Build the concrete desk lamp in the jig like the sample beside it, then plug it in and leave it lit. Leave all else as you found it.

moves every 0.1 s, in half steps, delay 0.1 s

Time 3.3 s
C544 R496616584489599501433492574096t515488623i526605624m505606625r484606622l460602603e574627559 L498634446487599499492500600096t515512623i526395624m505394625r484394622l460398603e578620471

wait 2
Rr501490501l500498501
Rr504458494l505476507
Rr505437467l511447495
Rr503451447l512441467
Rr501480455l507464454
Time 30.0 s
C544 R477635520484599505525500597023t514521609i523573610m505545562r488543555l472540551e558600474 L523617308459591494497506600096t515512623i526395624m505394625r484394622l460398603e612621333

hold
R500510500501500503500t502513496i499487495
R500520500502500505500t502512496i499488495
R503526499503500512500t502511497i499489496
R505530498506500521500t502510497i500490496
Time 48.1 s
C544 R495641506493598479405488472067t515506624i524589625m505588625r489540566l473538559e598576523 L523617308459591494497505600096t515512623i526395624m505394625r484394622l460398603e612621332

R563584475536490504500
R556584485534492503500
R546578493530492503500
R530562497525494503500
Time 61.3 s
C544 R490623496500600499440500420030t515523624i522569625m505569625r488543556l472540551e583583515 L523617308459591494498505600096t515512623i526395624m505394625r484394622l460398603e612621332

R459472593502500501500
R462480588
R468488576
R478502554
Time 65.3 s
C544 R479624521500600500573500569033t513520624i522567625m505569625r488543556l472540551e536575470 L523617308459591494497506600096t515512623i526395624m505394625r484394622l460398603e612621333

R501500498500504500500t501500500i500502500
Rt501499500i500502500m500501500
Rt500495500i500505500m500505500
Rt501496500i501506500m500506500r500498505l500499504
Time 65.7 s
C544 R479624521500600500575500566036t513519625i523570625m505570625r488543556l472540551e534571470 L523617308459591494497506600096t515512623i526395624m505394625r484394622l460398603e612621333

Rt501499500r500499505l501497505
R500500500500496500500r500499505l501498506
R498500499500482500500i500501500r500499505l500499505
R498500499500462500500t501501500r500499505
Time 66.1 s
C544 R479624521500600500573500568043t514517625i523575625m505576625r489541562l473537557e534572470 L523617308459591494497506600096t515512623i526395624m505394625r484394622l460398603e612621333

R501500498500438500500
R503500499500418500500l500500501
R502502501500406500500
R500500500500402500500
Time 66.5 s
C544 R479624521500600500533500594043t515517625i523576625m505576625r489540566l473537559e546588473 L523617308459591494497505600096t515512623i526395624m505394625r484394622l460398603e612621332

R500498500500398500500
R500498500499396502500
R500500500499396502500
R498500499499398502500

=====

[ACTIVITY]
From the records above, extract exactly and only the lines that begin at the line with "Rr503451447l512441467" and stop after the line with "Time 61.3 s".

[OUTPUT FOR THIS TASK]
Rr503451447l512441467
Rr501480455l507464454
Time 30.0 s
C544 R477635520484599505525500597023t514521609i523573610m505545562r488543555l472540551e558600474 L523617308459591494497506600096t515512623i526395624m505394625r484394622l460398603e612621333

hold
R500510500501500503500t502513496i499487495
R500520500502500505500t502512496i499488495
R503526499503500512500t502511497i499489496
R505530498506500521500t502510497i500490496
Time 48.1 s
C544 R495641506493598479405488472067t515506624i524589625m505588625r489540566l473538559e598576523 L523617308459591494497505600096t515512623i526395624m505394625r484394622l460398603e612621332

R563584475536490504500
R556584485534492503500
R546578493530492503500
R530562497525494503500
Time 61.3 s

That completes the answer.